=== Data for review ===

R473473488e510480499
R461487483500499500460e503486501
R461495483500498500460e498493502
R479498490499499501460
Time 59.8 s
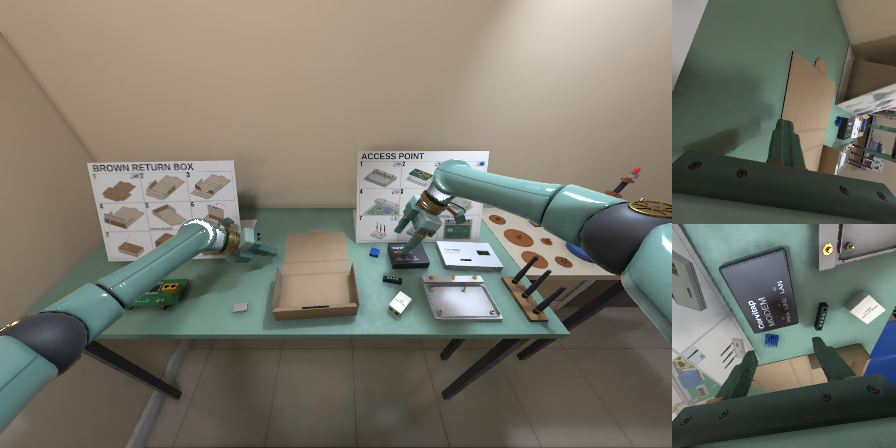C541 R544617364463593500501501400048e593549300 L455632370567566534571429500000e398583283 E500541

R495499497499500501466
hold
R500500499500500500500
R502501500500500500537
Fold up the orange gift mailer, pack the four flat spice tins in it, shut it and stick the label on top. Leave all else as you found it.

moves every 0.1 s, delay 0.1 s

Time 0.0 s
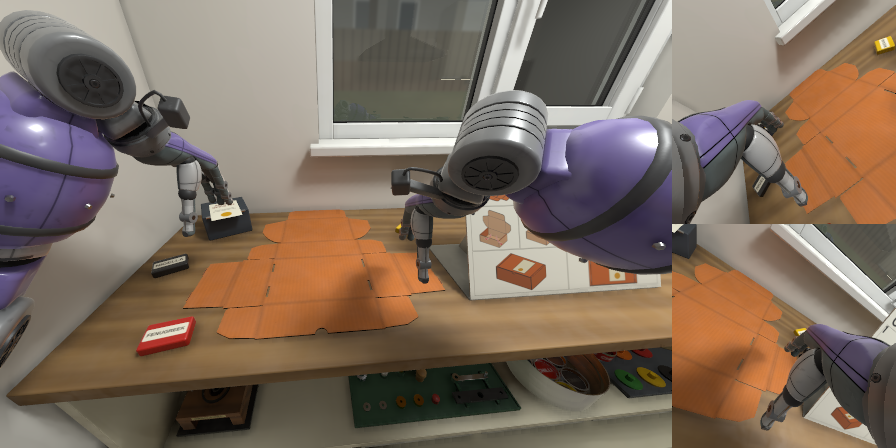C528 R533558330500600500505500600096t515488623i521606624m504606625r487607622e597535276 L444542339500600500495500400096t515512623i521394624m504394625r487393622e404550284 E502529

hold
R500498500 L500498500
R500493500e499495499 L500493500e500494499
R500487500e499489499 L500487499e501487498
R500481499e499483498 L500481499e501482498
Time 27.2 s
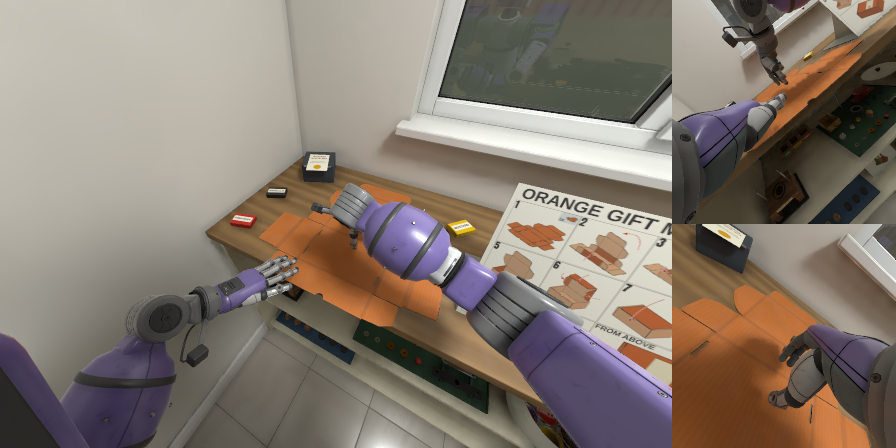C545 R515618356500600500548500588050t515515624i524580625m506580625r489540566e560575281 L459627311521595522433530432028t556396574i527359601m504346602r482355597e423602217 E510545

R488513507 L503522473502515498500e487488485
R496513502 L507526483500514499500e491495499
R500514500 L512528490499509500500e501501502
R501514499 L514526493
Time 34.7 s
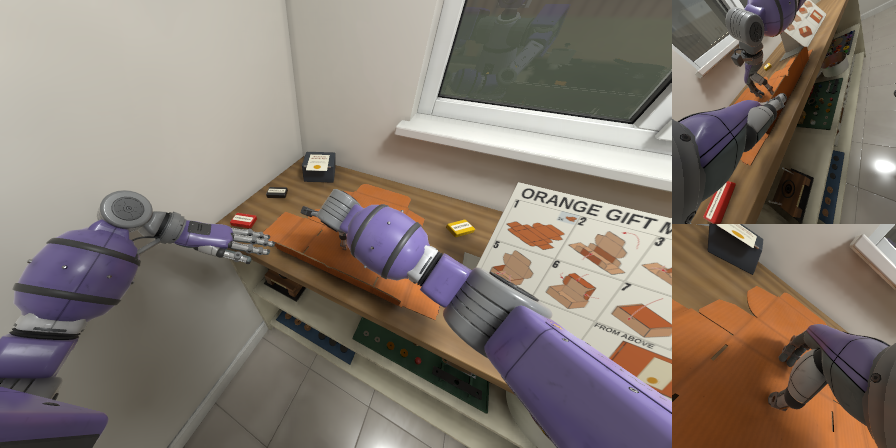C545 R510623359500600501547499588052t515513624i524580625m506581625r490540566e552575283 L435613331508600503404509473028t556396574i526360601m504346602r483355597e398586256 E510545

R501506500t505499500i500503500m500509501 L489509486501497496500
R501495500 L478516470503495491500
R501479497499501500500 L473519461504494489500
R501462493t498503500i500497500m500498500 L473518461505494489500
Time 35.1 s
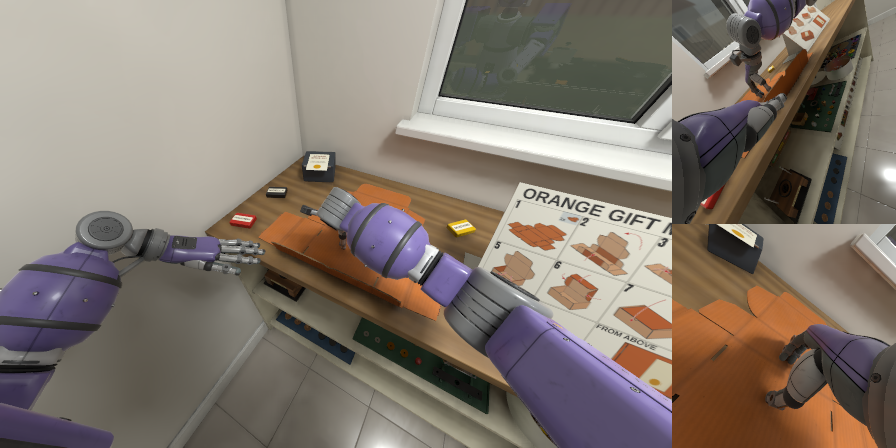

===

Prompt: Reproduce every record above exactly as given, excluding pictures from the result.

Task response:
R473473488e510480499
R461487483500499500460e503486501
R461495483500498500460e498493502
R479498490499499501460
Time 59.8 s
C541 R544617364463593500501501400048e593549300 L455632370567566534571429500000e398583283 E500541

R495499497499500501466
hold
R500500499500500500500
R502501500500500500537
Fold up the orange gift mailer, pack the four flat spice tins in it, shut it and stick the label on top. Leave all else as you found it.

moves every 0.1 s, delay 0.1 s

Time 0.0 s
C528 R533558330500600500505500600096t515488623i521606624m504606625r487607622e597535276 L444542339500600500495500400096t515512623i521394624m504394625r487393622e404550284 E502529

hold
R500498500 L500498500
R500493500e499495499 L500493500e500494499
R500487500e499489499 L500487499e501487498
R500481499e499483498 L500481499e501482498
Time 27.2 s
C545 R515618356500600500548500588050t515515624i524580625m506580625r489540566e560575281 L459627311521595522433530432028t556396574i527359601m504346602r482355597e423602217 E510545

R488513507 L503522473502515498500e487488485
R496513502 L507526483500514499500e491495499
R500514500 L512528490499509500500e501501502
R501514499 L514526493
Time 34.7 s
C545 R510623359500600501547499588052t515513624i524580625m506581625r490540566e552575283 L435613331508600503404509473028t556396574i526360601m504346602r483355597e398586256 E510545

R501506500t505499500i500503500m500509501 L489509486501497496500
R501495500 L478516470503495491500
R501479497499501500500 L473519461504494489500
R501462493t498503500i500497500m500498500 L473518461505494489500
Time 35.1 s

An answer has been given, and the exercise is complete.